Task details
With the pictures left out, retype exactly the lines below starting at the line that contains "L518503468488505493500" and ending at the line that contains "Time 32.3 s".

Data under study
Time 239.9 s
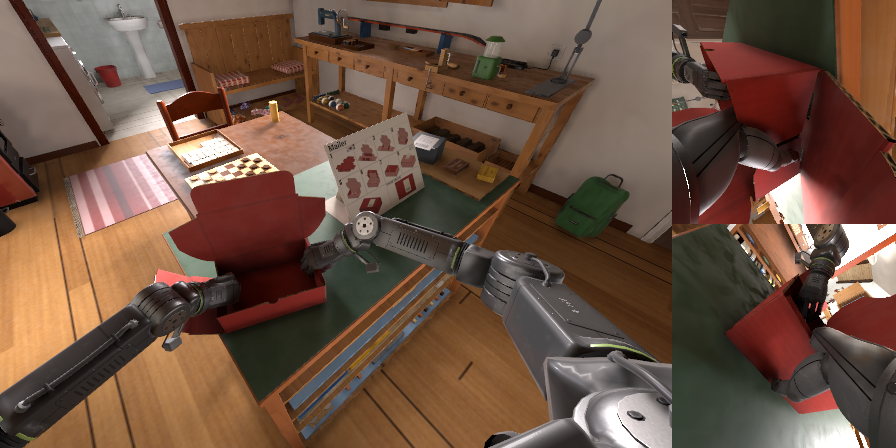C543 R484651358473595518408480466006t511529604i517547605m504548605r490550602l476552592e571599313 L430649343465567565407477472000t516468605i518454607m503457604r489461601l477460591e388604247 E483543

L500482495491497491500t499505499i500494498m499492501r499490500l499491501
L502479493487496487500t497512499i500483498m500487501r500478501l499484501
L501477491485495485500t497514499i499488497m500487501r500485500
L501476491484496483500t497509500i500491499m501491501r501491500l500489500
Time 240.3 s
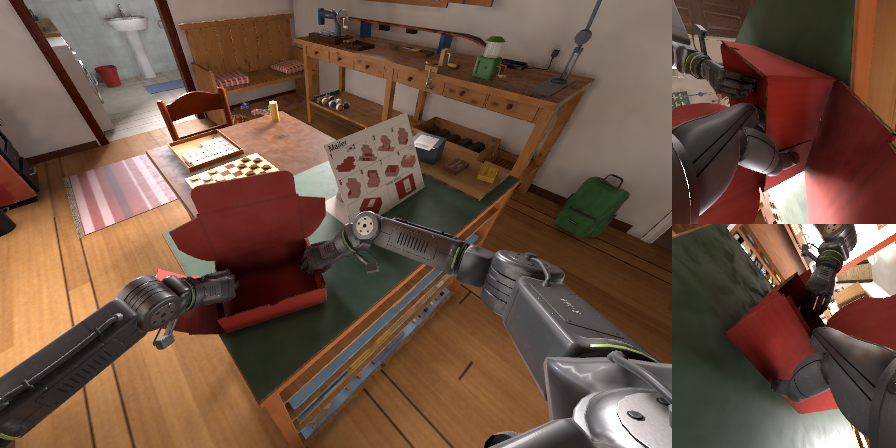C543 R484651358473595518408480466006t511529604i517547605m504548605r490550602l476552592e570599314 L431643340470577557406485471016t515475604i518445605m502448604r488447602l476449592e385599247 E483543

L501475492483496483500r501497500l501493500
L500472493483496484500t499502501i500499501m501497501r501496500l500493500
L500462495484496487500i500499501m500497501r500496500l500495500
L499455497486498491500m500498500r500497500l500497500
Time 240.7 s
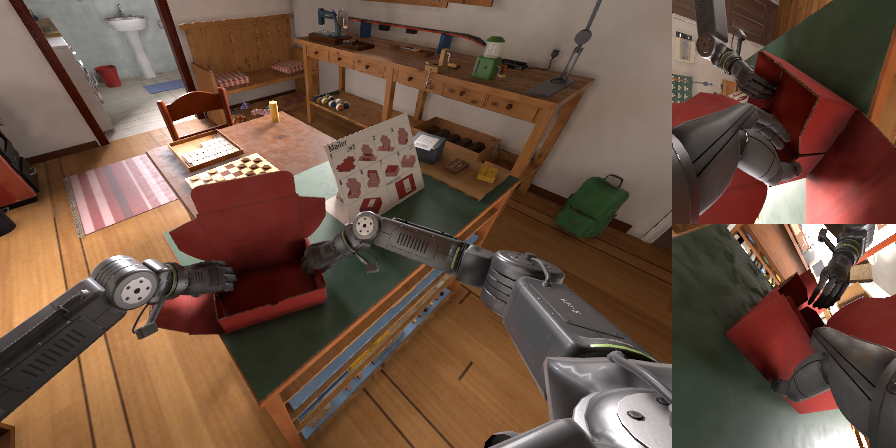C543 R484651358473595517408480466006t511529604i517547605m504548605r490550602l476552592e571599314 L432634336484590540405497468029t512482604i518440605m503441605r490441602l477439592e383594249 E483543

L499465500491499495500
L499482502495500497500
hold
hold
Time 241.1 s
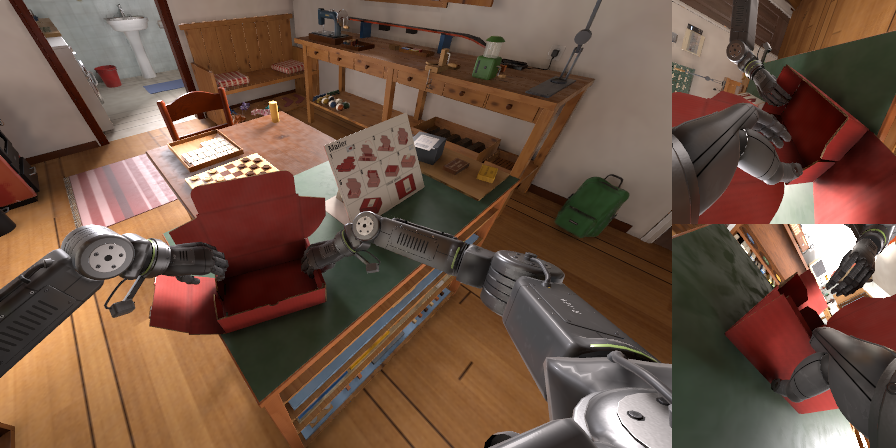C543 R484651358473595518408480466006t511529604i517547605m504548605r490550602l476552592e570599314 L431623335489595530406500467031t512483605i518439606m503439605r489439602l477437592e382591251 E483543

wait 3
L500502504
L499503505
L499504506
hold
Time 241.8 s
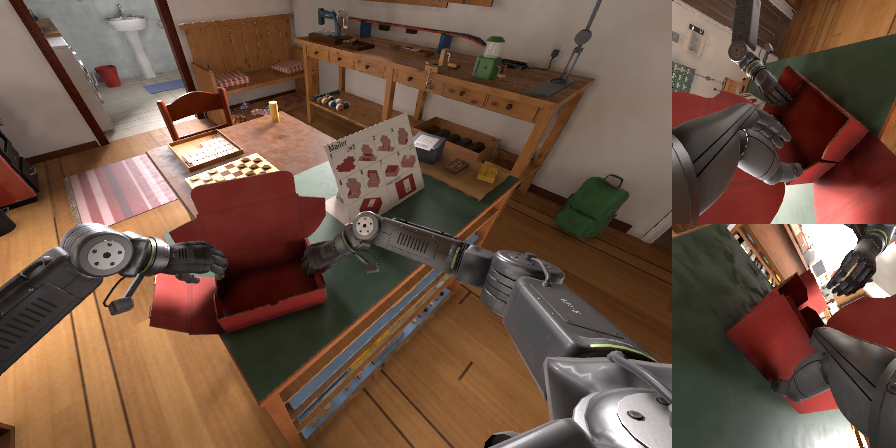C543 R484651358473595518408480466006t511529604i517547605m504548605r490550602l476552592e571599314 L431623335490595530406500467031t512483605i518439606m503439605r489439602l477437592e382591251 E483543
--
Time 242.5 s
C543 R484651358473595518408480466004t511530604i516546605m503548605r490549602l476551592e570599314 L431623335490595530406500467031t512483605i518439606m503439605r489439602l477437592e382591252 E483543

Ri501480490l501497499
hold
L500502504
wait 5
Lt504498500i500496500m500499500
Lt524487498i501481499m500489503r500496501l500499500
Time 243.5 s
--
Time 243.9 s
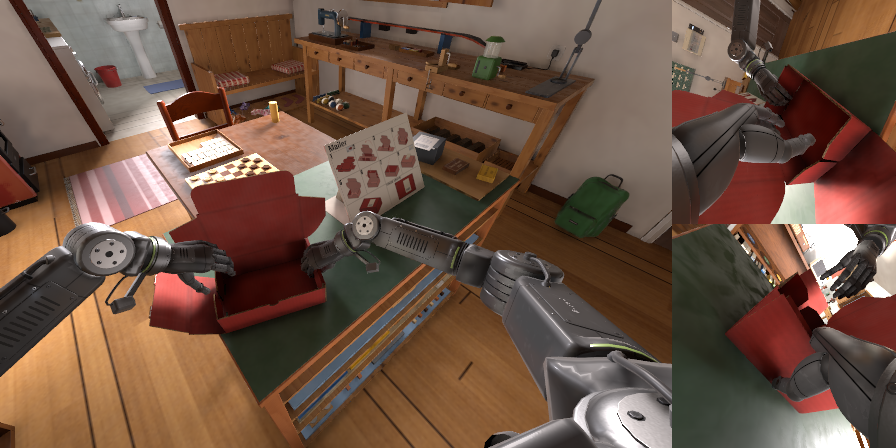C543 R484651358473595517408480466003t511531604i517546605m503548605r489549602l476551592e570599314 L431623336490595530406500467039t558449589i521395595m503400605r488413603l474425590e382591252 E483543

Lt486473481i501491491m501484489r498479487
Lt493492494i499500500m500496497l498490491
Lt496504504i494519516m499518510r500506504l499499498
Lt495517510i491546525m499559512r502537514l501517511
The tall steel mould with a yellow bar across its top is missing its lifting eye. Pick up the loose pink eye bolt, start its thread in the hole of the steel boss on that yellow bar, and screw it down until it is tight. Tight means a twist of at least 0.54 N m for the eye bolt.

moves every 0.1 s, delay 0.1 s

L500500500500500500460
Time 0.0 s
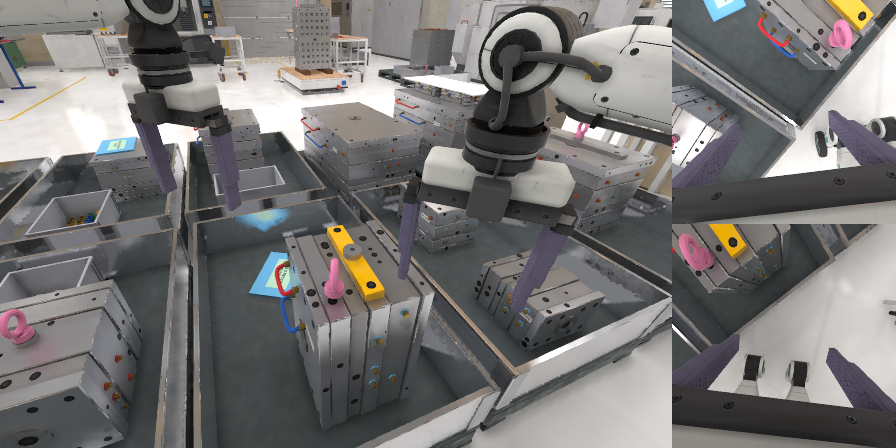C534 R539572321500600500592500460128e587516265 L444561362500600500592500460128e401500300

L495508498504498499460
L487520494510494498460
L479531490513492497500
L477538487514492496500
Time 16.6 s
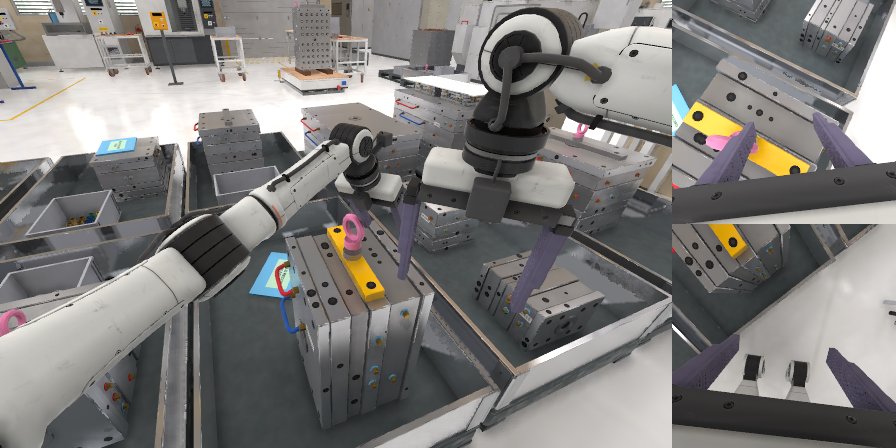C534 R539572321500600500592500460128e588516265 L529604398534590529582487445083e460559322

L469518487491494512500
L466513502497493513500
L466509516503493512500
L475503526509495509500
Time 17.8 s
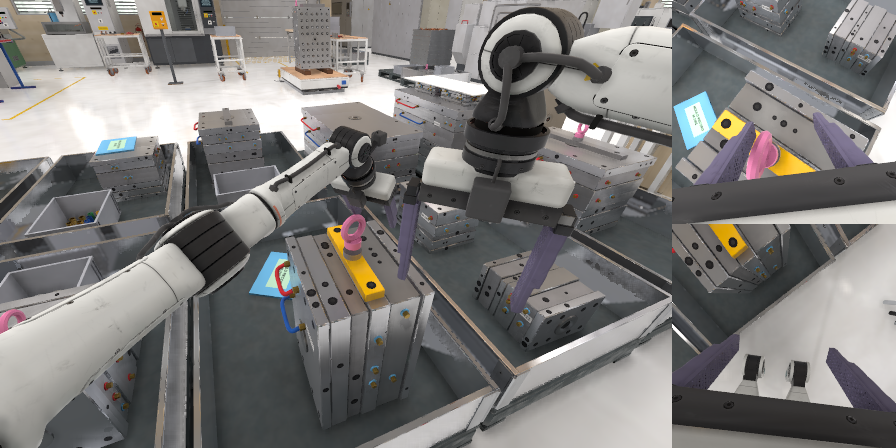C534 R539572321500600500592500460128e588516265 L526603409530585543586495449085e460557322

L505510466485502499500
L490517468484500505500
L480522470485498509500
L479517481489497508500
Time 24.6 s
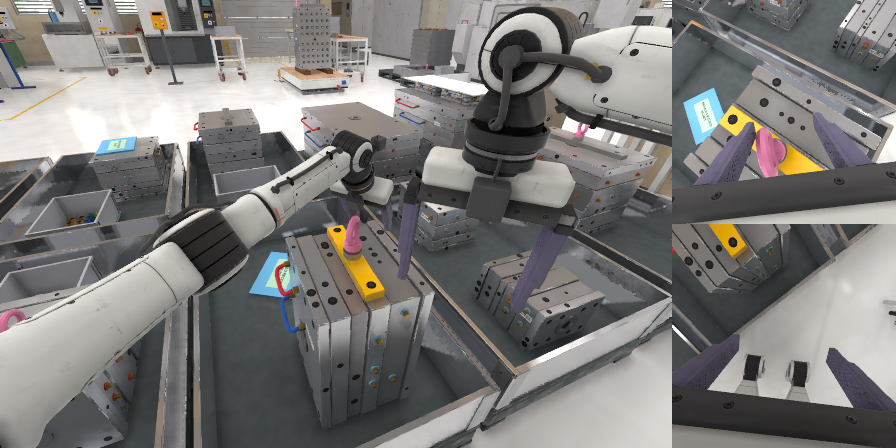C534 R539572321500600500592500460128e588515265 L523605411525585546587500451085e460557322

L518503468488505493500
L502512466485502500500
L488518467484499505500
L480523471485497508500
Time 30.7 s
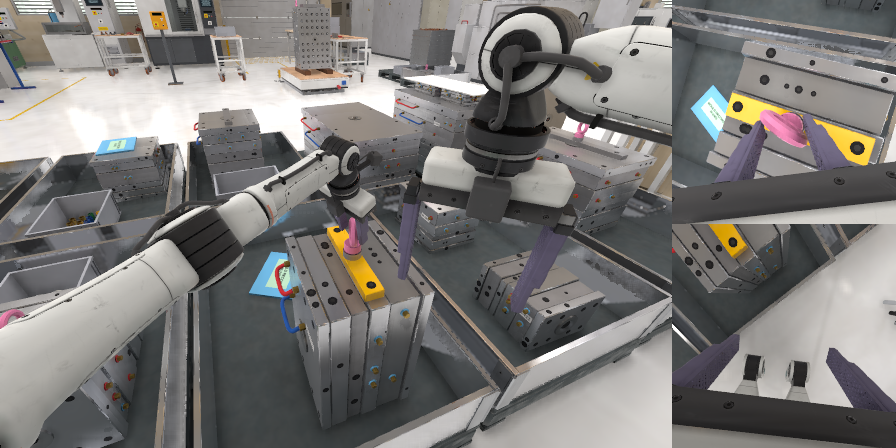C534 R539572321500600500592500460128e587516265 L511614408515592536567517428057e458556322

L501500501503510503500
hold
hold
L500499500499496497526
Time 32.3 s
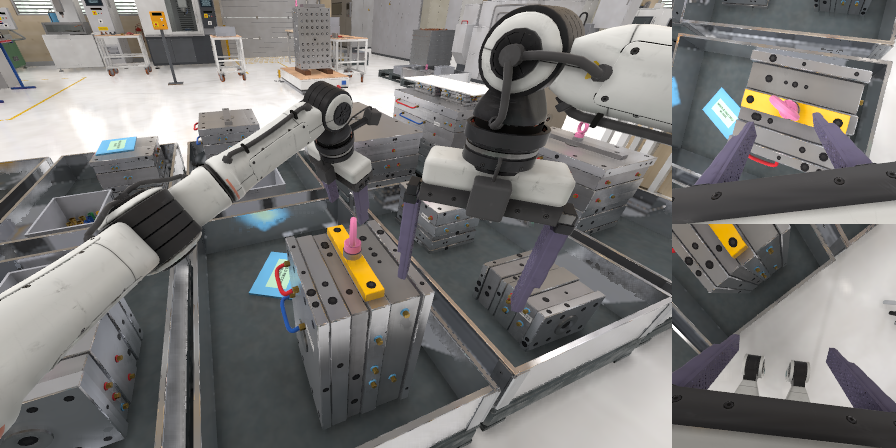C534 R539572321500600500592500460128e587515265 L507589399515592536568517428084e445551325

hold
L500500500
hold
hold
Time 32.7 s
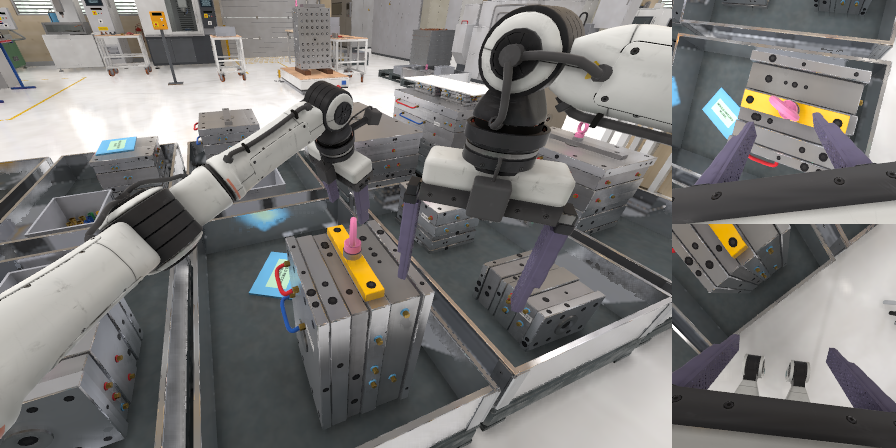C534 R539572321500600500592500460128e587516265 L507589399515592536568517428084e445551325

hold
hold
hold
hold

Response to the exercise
L518503468488505493500
L502512466485502500500
L488518467484499505500
L480523471485497508500
Time 30.7 s
C534 R539572321500600500592500460128e587516265 L511614408515592536567517428057e458556322

L501500501503510503500
hold
hold
L500499500499496497526
Time 32.3 s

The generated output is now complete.